But those essential services still take manpower to continue uninterrupted. Essential workers are still required to operate control rooms and make house calls. 

With stay-at-home orders still in place, how are these people keeping themselves and others safe while keeping the lights on and the tap running? 

Dave Johnson is the deputy general of engineering and operations at the Southern Nevada Water Authority.

“We have a state-of-the-art water treatment and delivery system that we are operating with dedicated professionals to ensure that when the residents of Southern Nevada turn on that tap that water flows,” Johnson said.

Johnson said the SNWA has had a pandemic plan in place for at least the last decade and it has drilled that plan to make sure it works.

Currently, a majority of the water authorities workers are working remotely. However, about 400 employees have to go in to work.

“We’re working very hard to ensure that social distancing is occurring and that we are putting all best practices in place for those people who are working on-site,” he said.

If the pandemic worsens, Johnson said the agency has a plan to maintain service even if a lot of employees become sick.

“We actually have the capability of being able to do almost all of our functions remotely if we get to a point where we’re experiencing significant loss," he said.

The agency also decided several weeks ago that it would not shut off a customer's water for a lack of payment.

Another critical service is electricity.

Shahzad Lateef is the vice president of transmission at NV Energy.
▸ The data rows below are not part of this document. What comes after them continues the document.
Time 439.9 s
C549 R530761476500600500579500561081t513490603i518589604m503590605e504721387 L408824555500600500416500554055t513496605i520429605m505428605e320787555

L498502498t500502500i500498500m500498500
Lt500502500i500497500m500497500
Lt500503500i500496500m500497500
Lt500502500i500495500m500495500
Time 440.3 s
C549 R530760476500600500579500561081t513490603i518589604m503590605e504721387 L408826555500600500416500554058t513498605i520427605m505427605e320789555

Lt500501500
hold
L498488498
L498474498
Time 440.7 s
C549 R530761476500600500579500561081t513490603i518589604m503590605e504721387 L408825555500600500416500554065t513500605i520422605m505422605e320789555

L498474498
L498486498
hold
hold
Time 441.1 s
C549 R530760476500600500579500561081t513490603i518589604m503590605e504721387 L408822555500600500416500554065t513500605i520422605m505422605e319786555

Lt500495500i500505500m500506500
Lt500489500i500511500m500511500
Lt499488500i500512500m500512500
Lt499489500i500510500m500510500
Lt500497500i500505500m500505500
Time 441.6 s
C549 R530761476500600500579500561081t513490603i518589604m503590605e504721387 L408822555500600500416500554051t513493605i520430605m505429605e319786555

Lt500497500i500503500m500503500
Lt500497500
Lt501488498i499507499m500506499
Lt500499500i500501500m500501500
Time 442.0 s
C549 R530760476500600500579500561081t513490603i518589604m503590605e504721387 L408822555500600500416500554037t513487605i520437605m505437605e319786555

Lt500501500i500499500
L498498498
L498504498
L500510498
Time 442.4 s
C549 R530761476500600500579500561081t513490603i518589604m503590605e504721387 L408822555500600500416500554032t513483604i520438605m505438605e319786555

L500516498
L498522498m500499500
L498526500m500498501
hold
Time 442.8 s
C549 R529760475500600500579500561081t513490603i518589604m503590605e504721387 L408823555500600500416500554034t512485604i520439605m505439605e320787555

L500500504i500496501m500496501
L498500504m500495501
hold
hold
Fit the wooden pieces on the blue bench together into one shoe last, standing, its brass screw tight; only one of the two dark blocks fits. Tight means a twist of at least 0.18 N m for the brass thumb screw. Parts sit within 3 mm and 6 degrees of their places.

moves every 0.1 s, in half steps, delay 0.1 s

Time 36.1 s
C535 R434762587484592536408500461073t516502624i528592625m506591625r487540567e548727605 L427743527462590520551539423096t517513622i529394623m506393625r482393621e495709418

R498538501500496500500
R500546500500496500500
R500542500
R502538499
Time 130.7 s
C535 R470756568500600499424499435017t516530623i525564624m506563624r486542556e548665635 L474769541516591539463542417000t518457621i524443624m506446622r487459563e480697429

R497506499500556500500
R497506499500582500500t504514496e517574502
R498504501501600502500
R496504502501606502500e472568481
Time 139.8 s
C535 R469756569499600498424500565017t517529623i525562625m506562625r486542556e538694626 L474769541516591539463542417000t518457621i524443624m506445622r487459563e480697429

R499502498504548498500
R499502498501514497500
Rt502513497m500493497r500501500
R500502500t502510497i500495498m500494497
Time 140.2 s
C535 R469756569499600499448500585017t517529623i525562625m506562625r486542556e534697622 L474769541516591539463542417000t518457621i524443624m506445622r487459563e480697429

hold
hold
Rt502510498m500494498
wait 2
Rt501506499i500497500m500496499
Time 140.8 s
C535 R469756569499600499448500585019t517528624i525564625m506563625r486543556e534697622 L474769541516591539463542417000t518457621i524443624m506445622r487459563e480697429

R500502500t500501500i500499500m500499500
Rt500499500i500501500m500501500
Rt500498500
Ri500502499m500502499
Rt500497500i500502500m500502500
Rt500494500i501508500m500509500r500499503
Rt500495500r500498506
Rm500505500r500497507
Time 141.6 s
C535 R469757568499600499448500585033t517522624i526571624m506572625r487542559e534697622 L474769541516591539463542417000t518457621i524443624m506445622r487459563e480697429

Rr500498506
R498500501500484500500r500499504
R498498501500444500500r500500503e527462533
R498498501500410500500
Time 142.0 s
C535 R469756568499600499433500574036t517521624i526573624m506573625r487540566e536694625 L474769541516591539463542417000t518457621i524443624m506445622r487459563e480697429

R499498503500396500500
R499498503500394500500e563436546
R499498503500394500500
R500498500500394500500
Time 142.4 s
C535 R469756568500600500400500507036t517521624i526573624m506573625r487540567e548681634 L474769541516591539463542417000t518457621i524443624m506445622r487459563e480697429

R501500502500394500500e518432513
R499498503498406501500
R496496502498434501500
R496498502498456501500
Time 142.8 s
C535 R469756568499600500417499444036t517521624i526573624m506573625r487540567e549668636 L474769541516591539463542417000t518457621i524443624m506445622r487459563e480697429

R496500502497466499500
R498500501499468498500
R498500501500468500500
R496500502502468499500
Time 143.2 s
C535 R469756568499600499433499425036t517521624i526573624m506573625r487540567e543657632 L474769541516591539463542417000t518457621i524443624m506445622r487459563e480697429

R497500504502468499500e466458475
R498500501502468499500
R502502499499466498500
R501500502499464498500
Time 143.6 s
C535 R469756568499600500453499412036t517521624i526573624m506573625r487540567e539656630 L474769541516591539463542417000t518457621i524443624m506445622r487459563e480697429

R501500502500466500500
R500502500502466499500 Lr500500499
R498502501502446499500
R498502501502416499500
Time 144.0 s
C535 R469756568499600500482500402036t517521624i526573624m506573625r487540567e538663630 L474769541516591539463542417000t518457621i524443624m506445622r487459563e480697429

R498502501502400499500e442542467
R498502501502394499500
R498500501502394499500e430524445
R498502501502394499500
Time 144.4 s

He told KNPR's State of Nevada that the utility triggered its emergency plan in January when concerns about the virus in the United States started to grow.

The agency made sure as many employees who could work from home had the ability to do so and now 60 percent of employees are working remotely.

The field employees have been separated into pods of six to eight employees. Lateef said the pods don't interact with each or share tools and equipment.

The agency has activated a control room that is generally used as a backup control room and separated employees who work in the control room into pods as well. Those pods are separate from everyone else.

“By creating those isolations and having those pods available, we’re establishing some protocols that even in the worst-case scenario we can continue to provide essential services to our customers," he said.

In addition to employee protocols to ensure that power keeps flowing during the outbreak, Lateef said the agency double-checked equipment vital to medical services.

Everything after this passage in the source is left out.